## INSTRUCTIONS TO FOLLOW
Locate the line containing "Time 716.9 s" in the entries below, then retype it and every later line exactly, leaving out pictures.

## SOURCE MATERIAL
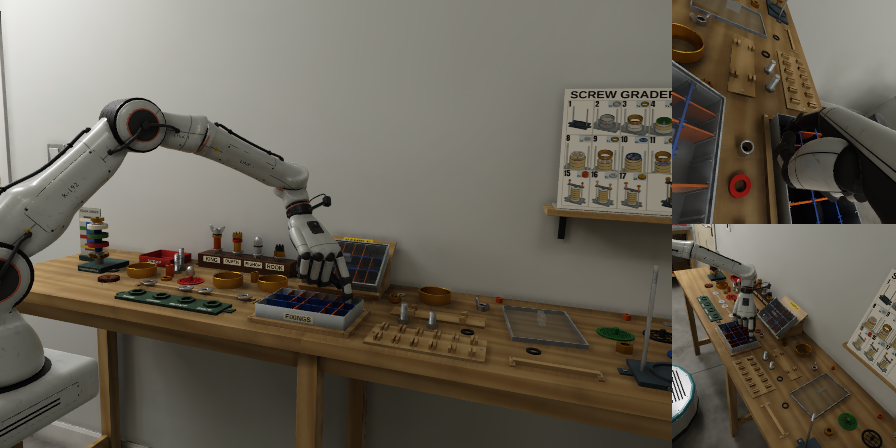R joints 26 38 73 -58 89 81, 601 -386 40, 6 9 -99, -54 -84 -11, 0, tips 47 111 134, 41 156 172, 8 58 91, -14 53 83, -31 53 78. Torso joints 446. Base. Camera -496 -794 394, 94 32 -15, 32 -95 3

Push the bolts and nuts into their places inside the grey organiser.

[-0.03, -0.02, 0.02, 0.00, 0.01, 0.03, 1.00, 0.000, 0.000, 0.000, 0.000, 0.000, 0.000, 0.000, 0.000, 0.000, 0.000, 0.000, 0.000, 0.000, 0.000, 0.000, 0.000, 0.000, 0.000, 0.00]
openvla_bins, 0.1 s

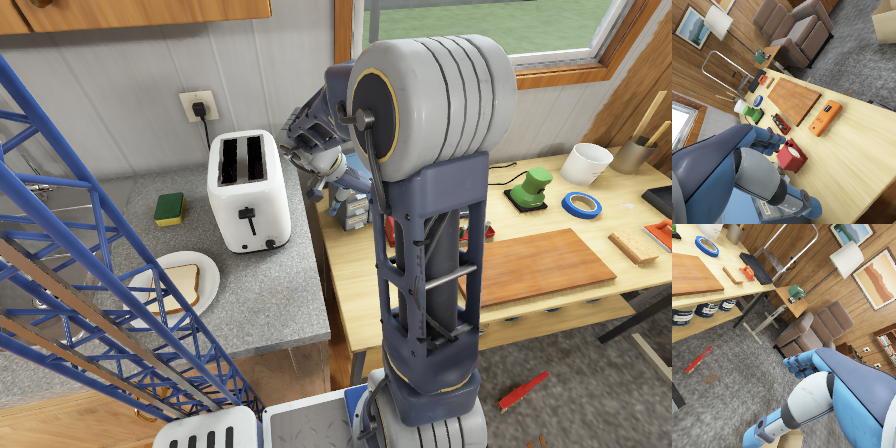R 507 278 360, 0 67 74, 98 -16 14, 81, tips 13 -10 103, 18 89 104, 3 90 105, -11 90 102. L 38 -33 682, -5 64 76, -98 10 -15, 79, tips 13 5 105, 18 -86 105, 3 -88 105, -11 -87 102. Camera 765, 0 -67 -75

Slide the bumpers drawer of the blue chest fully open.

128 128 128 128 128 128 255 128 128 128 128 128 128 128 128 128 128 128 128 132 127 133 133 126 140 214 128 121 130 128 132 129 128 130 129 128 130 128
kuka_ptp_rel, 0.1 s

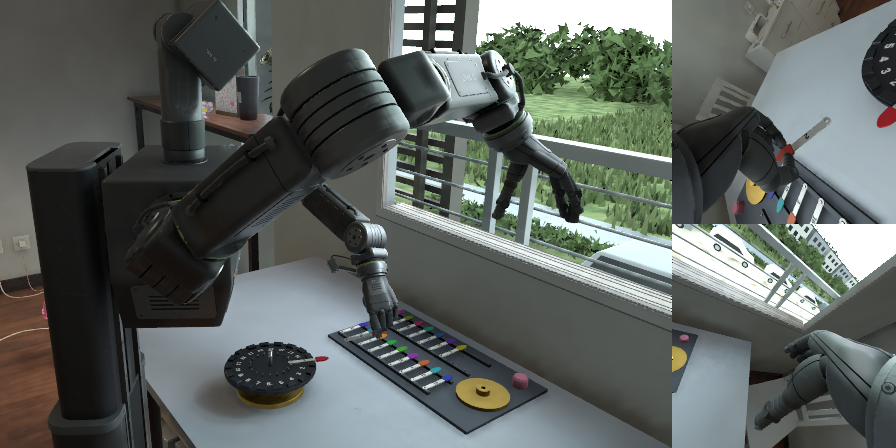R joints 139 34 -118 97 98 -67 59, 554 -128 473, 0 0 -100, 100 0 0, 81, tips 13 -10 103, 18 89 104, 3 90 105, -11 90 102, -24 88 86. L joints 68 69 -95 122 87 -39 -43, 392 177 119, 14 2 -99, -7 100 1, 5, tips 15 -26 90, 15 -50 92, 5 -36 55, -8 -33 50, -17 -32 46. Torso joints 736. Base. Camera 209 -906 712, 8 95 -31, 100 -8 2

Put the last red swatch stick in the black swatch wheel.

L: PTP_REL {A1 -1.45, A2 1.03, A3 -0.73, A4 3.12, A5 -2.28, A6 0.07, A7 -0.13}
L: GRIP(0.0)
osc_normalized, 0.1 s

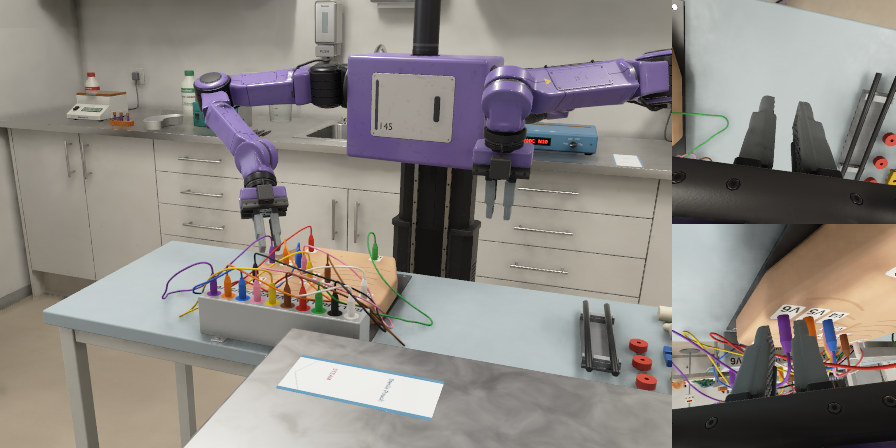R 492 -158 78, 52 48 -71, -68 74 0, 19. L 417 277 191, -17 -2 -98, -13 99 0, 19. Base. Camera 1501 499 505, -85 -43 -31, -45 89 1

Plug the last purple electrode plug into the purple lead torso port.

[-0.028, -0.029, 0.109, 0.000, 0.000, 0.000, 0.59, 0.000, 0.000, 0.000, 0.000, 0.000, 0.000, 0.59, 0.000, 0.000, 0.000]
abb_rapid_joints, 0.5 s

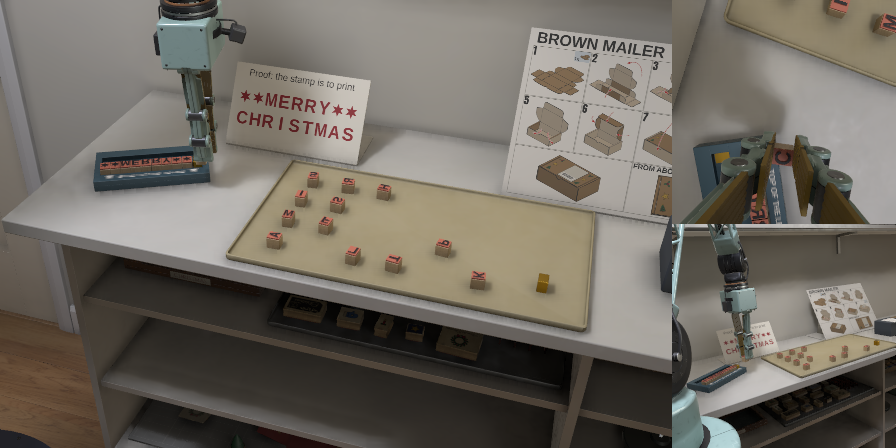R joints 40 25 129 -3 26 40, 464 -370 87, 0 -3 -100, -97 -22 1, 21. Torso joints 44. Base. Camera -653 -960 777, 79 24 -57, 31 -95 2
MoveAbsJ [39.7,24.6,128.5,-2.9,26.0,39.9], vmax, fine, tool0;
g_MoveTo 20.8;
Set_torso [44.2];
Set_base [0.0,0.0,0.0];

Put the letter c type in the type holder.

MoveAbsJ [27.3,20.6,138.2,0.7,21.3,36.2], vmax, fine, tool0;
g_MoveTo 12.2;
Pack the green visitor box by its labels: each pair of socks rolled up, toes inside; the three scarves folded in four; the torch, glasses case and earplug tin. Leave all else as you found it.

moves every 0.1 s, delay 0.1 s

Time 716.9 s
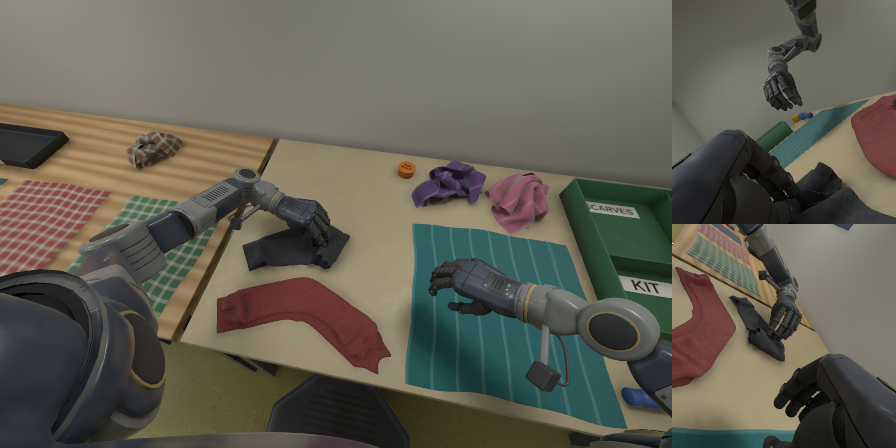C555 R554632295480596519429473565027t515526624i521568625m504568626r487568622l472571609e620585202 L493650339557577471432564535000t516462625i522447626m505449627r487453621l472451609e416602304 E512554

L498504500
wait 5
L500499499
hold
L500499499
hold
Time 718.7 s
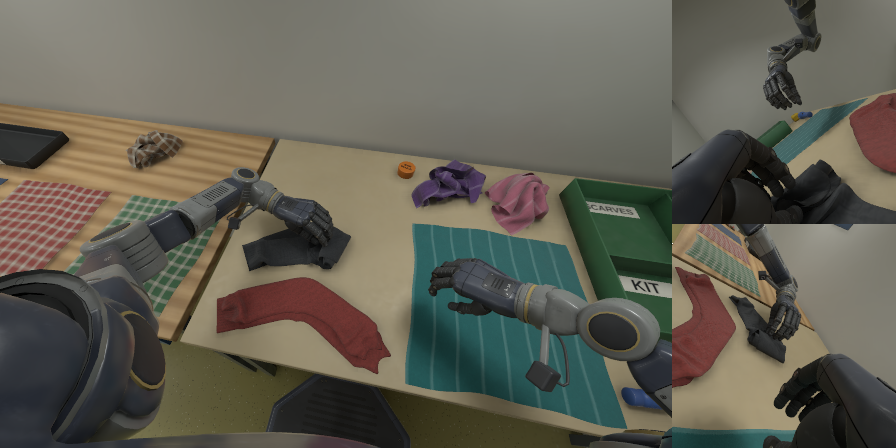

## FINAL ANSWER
Time 716.9 s
C555 R554632295480596519429473565027t515526624i521568625m504568626r487568622l472571609e620585202 L493650339557577471432564535000t516462625i522447626m505449627r487453621l472451609e416602304 E512554

L498504500
wait 5
L500499499
hold
L500499499
hold
Time 718.7 s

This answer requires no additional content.